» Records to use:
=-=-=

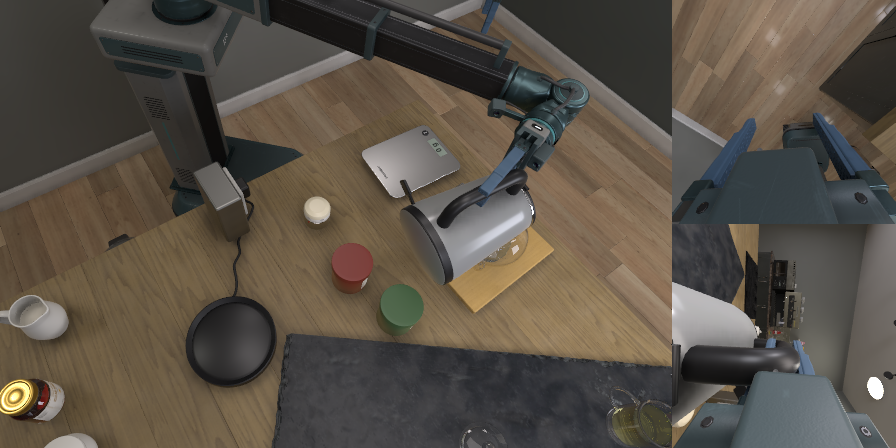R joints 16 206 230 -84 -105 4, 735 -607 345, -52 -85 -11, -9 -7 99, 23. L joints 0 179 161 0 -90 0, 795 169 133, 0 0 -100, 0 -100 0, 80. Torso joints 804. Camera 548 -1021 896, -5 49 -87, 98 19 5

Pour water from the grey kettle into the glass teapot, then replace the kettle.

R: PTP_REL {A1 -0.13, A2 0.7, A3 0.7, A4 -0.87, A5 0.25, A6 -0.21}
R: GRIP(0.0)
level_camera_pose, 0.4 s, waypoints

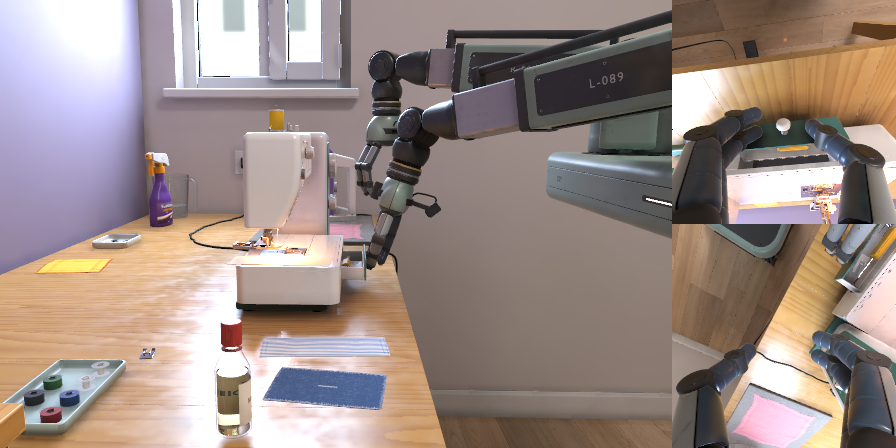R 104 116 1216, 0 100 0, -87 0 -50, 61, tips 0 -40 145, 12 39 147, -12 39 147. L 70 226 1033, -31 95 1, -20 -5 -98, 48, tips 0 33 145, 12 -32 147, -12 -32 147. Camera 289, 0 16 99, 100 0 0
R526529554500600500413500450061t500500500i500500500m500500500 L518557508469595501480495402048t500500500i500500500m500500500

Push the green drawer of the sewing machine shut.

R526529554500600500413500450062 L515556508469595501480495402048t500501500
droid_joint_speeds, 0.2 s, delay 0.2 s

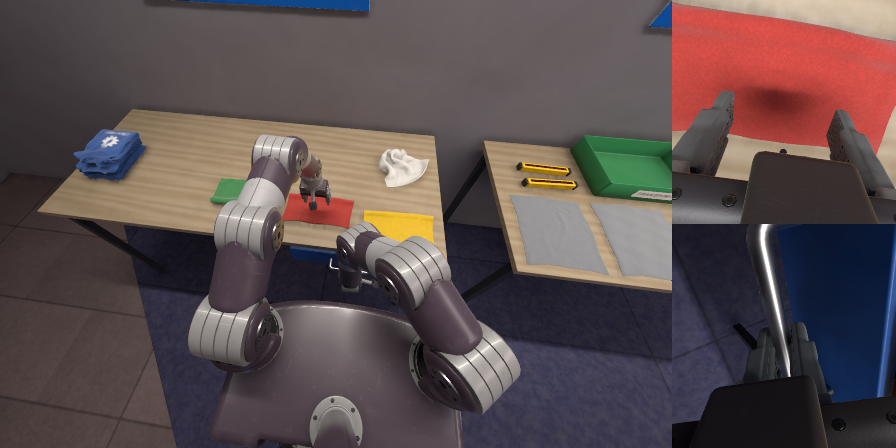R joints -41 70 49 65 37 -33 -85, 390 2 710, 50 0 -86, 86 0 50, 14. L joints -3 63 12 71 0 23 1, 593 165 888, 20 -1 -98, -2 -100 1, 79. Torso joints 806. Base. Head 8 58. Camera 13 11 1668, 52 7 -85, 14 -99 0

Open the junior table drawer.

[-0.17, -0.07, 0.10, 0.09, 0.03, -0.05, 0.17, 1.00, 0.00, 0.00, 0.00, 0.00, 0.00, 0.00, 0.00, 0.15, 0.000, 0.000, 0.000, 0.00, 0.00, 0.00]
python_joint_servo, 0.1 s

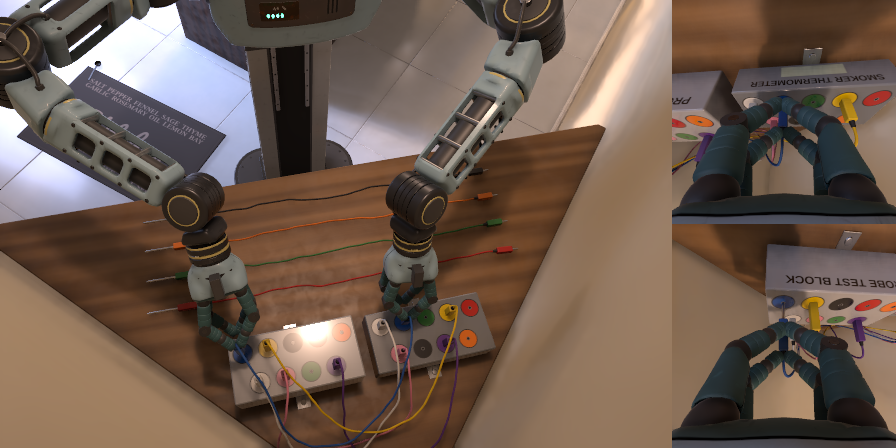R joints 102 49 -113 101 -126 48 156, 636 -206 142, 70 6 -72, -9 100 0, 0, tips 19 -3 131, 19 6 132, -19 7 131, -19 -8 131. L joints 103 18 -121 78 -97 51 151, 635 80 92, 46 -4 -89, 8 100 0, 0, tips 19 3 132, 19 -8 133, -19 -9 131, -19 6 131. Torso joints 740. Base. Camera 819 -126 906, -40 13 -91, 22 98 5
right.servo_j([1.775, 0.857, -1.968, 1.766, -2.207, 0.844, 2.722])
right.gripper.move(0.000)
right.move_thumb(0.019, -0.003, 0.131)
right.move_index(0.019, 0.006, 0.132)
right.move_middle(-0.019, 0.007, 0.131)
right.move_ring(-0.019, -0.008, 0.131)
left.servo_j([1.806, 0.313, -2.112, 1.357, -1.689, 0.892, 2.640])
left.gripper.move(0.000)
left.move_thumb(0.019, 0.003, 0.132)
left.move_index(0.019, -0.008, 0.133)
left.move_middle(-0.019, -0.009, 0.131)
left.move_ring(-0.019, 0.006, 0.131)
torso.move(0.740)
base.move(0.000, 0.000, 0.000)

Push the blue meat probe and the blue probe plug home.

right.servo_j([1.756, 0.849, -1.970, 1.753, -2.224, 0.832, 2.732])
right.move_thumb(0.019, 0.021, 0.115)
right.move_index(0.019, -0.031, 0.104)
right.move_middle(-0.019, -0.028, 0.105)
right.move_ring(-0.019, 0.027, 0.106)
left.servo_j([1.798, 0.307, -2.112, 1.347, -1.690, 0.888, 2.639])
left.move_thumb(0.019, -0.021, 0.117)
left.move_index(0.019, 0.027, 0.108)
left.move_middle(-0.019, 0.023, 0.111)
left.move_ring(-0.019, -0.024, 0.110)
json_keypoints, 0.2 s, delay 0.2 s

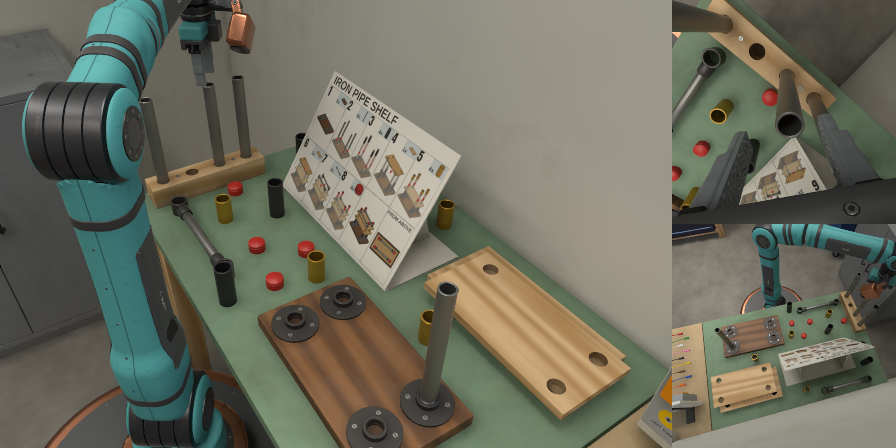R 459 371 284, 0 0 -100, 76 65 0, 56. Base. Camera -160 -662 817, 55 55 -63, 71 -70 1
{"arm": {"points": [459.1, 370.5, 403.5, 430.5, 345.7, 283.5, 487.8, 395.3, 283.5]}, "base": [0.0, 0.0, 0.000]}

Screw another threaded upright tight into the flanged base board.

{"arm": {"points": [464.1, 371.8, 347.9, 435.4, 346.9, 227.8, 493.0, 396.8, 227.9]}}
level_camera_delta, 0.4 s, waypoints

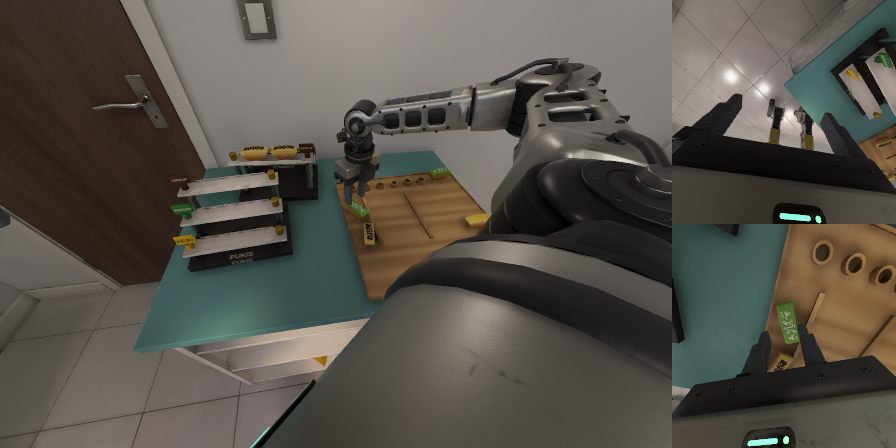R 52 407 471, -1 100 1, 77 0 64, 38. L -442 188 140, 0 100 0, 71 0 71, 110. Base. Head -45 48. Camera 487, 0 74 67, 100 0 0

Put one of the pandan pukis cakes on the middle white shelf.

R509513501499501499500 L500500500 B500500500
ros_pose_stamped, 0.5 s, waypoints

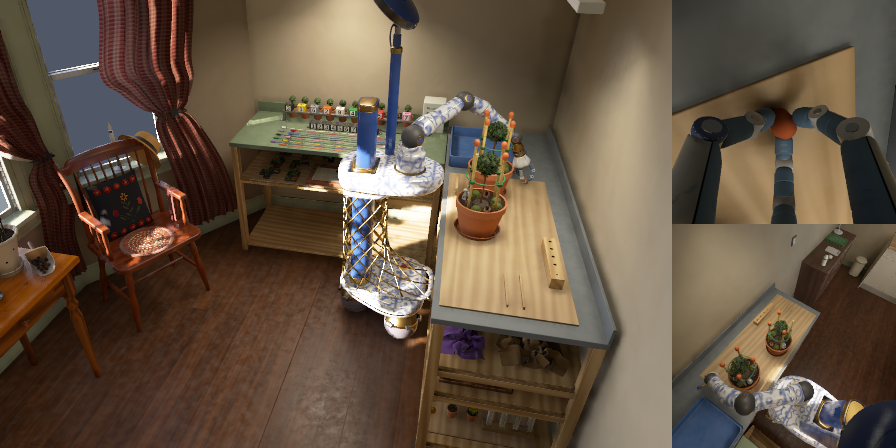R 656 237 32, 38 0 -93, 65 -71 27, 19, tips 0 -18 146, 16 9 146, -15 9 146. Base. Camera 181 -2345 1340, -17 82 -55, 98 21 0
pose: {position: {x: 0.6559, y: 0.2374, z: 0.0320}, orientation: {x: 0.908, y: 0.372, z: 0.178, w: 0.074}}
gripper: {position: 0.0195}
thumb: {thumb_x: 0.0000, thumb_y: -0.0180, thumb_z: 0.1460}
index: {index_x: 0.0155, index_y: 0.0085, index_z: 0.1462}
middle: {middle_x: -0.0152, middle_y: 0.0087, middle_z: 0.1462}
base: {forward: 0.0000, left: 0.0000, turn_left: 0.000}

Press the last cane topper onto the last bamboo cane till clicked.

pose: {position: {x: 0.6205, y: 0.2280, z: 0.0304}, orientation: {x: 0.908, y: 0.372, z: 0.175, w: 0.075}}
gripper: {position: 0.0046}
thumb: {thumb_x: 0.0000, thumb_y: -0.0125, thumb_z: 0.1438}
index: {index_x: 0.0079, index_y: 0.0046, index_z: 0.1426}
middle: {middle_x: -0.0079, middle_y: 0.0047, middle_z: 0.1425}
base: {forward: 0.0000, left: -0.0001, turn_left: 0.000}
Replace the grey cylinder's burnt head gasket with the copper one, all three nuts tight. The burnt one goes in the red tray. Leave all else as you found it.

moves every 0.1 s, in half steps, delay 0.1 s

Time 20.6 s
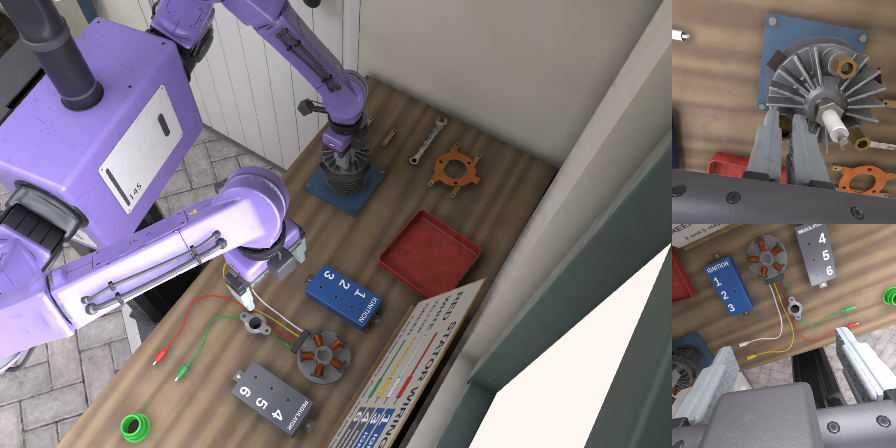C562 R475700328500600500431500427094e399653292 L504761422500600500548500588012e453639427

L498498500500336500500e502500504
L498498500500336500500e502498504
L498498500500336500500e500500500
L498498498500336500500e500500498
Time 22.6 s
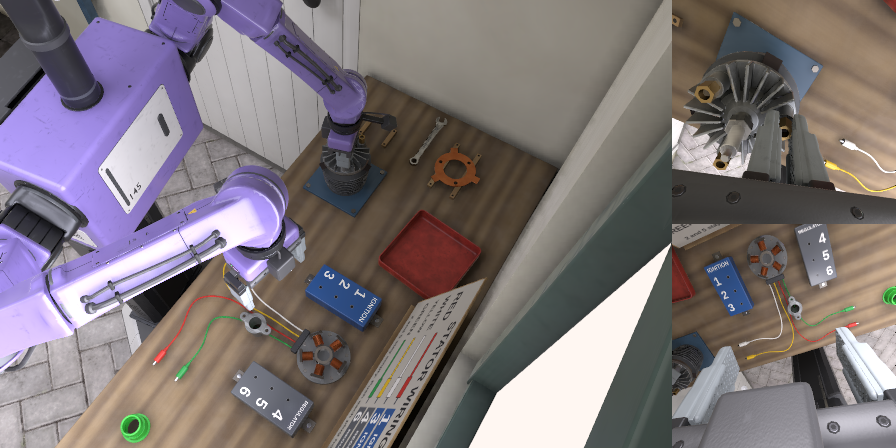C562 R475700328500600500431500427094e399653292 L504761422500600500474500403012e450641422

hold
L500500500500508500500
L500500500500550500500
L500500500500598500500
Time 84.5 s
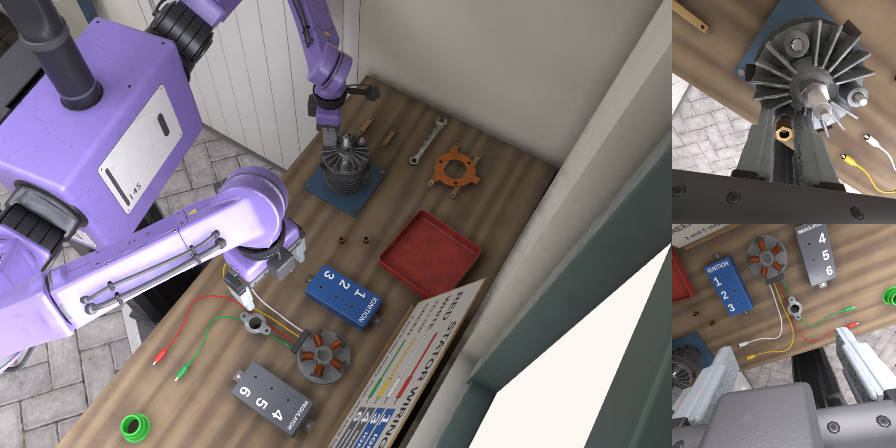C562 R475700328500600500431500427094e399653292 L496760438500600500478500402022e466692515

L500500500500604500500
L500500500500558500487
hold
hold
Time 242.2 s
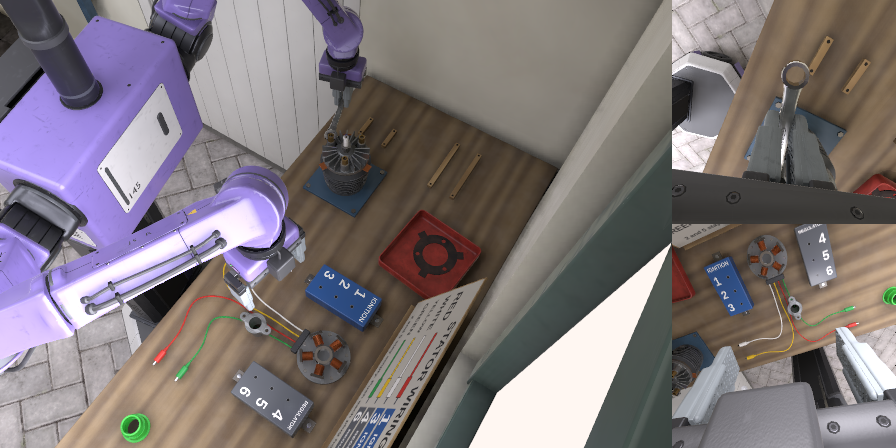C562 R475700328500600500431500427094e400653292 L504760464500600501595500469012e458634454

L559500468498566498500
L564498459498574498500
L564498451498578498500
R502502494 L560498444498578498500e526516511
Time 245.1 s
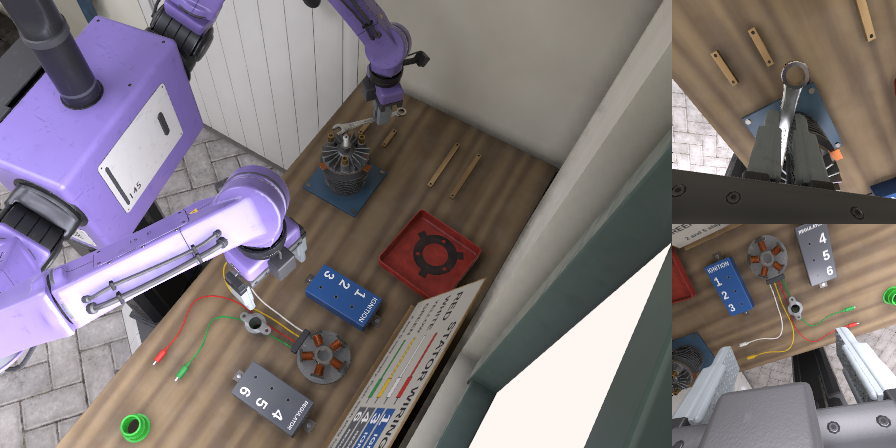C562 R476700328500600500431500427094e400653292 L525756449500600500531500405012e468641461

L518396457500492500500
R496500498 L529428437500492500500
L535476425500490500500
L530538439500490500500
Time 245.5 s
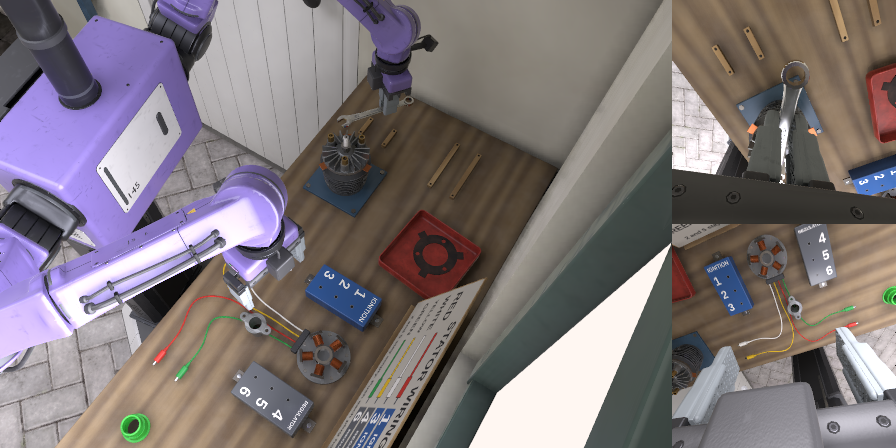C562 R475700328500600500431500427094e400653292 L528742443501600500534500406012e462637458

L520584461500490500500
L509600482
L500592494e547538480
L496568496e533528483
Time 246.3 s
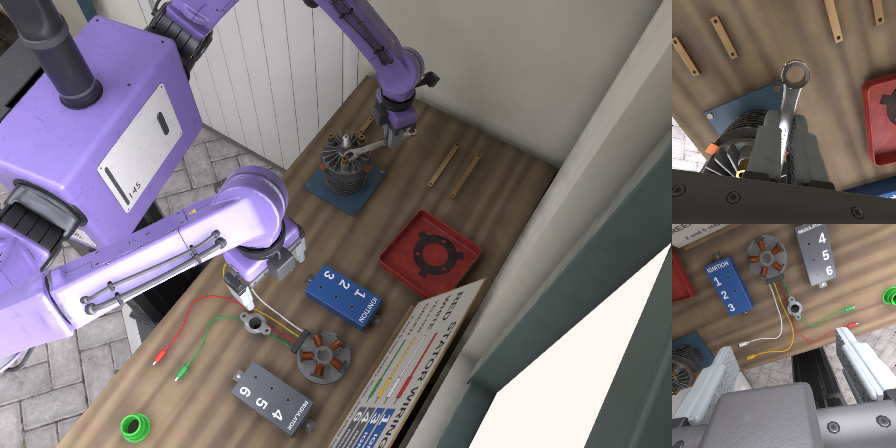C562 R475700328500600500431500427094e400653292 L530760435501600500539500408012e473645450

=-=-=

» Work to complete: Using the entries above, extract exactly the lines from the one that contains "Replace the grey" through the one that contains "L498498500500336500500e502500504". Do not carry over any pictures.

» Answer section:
Replace the grey cylinder's burnt head gasket with the copper one, all three nuts tight. The burnt one goes in the red tray. Leave all else as you found it.

moves every 0.1 s, in half steps, delay 0.1 s

Time 20.6 s
C562 R475700328500600500431500427094e399653292 L504761422500600500548500588012e453639427

L498498500500336500500e502500504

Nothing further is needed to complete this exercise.